Although the folding of individual protein domains has been extensively studied both experimentally and theoretically, protein folding induced by a metal cation has been relatively understudied. Almost all folding mechanisms emphasize the role of the side-chain interactions rather than the peptide backbone in the protein folding process. Herein, we focus on the thermodynamics of the coupled metal binding and protein folding of a classical zinc-finger (ZF) peptide, using all-electron calculations to obtain the structures of possible nucleation centers and free energy calculations to determine their relative stability in aqueous solution. The calculations indicate that a neutral Cys first binds to hexahydrated Zn2+ via its ionized sulfhydryl group and neutral backbone oxygen, with the release of four water molecules and a proton. Another nearby Cys then binds in the same manner as the first one, yielding a fully dehydrated Zn2+. Subsequently, two His ligands from the C-terminal part of the peptide successively dislodge the Zn-bound backbone oxygen atoms to form the native-like Zn-(Cys)2(His)2 complex.

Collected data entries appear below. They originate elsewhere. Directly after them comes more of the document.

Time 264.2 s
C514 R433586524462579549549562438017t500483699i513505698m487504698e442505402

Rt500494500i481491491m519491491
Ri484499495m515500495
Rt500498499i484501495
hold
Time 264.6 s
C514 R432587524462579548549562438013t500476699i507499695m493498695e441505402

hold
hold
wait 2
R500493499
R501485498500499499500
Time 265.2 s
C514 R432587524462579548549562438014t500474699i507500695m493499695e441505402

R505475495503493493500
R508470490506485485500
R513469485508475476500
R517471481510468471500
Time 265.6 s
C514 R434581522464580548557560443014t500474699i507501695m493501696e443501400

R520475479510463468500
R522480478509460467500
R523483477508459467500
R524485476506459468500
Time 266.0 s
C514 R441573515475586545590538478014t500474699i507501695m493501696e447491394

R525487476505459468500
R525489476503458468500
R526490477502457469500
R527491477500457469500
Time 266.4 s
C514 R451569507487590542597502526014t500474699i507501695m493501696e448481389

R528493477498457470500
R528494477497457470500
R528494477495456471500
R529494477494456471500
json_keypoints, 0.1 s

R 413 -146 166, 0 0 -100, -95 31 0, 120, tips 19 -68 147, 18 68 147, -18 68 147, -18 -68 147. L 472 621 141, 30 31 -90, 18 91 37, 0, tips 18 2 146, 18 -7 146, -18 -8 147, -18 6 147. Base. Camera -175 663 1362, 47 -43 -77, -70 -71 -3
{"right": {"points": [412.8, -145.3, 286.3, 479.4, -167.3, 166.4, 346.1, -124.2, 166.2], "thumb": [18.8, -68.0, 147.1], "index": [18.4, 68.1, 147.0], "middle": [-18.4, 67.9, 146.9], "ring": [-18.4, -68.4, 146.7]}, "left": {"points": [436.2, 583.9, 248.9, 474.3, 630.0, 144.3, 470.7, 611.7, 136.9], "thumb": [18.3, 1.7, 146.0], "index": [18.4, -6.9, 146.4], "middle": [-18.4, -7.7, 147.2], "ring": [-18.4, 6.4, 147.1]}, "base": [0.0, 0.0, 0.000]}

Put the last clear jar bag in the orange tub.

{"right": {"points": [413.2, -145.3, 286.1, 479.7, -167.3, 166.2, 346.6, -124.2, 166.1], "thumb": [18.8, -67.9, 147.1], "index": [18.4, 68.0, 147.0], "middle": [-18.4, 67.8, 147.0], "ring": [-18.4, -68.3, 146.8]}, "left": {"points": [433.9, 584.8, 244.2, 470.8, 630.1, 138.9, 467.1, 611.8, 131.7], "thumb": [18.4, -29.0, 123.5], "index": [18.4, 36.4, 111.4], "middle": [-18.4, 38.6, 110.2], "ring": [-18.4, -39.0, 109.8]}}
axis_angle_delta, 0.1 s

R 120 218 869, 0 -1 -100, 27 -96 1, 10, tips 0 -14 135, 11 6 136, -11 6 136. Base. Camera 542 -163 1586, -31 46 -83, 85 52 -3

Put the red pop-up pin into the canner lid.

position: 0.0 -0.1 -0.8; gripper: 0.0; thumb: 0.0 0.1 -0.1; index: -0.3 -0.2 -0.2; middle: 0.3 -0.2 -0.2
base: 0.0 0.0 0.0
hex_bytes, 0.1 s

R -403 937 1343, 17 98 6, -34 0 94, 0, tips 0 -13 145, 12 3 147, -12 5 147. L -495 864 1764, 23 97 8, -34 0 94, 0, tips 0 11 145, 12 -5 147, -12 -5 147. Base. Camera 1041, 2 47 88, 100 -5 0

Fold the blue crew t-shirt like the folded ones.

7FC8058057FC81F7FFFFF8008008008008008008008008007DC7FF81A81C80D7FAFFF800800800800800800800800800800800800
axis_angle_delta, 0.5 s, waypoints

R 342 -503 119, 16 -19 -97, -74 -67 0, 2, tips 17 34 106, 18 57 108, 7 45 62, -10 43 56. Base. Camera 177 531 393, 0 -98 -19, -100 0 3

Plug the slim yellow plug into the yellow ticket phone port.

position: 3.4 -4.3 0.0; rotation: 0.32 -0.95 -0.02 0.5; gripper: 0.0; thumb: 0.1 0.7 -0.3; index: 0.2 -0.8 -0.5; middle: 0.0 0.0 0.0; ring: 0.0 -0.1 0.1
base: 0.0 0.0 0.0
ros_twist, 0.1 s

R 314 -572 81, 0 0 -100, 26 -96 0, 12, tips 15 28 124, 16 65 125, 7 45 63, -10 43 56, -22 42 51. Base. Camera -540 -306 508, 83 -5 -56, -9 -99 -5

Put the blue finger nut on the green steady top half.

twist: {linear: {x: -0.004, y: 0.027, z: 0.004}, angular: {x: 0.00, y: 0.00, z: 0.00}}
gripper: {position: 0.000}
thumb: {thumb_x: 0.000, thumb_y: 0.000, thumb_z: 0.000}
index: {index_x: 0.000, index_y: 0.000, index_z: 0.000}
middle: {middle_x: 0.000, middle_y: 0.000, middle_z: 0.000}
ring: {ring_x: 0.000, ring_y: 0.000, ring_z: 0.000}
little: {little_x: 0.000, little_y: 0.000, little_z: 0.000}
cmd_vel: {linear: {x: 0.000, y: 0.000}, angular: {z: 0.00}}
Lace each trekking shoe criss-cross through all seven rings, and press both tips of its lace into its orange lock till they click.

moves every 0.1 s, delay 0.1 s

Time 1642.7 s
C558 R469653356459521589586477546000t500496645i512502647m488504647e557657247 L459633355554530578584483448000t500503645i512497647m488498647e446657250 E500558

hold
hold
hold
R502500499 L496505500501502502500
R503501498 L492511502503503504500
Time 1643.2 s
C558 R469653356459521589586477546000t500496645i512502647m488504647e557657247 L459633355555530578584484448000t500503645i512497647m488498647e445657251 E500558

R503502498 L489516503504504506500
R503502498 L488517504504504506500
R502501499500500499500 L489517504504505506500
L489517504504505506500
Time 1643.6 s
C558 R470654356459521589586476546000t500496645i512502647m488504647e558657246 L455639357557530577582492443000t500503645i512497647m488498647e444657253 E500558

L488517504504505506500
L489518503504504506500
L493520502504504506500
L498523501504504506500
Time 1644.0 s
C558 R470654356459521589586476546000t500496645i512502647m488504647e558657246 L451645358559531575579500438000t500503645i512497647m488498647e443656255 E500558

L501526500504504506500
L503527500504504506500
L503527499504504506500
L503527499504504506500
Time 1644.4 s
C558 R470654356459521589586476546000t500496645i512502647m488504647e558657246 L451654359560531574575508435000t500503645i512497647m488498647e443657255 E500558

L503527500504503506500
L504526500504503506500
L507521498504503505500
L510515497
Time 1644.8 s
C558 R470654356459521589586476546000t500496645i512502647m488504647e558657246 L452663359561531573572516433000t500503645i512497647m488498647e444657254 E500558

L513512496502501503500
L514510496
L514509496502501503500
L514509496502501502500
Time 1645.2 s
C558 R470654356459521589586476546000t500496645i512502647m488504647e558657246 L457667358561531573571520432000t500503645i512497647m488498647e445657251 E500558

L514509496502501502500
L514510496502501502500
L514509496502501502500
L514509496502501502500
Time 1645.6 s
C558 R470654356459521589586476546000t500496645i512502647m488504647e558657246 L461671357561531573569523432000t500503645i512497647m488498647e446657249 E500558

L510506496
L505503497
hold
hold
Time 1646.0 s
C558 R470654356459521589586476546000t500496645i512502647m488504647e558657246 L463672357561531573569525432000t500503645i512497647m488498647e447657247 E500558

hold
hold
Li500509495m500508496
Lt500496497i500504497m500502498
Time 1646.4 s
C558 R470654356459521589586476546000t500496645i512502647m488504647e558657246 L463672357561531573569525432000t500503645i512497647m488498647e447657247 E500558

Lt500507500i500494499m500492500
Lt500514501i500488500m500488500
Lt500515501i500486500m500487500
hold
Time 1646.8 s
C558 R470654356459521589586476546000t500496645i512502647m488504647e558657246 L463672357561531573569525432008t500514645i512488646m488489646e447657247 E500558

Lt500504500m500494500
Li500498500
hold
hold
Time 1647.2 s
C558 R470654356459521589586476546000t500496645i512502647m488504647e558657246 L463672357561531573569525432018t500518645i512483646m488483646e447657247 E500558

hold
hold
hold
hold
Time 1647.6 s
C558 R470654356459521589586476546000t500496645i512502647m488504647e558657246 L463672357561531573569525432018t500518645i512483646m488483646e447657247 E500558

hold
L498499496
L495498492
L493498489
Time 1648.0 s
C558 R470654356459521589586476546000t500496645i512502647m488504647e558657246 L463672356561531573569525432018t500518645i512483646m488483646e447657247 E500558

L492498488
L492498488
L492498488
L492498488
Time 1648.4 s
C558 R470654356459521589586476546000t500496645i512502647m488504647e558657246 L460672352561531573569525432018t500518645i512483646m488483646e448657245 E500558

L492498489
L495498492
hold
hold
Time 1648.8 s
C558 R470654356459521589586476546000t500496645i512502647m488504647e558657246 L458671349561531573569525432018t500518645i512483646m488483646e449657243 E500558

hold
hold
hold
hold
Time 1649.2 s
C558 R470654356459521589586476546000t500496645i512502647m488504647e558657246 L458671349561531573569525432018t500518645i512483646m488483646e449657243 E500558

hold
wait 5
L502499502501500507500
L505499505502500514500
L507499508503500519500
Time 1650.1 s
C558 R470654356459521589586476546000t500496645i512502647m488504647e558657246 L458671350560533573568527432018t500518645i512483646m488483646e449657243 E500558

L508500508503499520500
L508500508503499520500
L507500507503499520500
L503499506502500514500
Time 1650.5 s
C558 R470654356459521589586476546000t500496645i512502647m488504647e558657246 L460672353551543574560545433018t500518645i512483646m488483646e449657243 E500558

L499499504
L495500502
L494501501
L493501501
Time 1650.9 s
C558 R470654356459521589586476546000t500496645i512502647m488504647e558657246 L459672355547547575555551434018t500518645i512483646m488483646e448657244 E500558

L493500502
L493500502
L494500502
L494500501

Each successive Zn complex accumulates increasingly favorable and native interactions, lowering the energy of the ZF polypeptide, which concomitantly becomes more compact, reducing the search volume, thus guiding folding to the native state. In the protein folding process, not only the side chains but also the backbone peptide groups play a critical role in stabilizing the nucleation structures and promoting the hydrophobic core formation.